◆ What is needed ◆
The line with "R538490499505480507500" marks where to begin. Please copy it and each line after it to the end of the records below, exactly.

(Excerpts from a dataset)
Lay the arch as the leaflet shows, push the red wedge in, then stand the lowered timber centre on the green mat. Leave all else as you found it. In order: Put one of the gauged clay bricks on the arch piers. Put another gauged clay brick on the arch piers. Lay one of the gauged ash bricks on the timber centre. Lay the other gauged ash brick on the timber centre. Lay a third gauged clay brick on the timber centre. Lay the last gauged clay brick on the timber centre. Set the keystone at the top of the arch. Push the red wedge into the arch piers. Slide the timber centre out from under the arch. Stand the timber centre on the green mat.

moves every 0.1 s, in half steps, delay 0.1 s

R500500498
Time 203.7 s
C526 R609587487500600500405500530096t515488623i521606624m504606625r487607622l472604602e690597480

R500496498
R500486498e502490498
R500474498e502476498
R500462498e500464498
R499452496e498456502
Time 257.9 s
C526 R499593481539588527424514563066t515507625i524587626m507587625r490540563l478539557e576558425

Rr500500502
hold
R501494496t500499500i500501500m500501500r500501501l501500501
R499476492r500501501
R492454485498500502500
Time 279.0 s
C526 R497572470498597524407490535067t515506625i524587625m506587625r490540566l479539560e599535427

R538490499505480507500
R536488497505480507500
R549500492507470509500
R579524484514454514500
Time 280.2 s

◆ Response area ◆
R538490499505480507500
R536488497505480507500
R549500492507470509500
R579524484514454514500
Time 280.2 s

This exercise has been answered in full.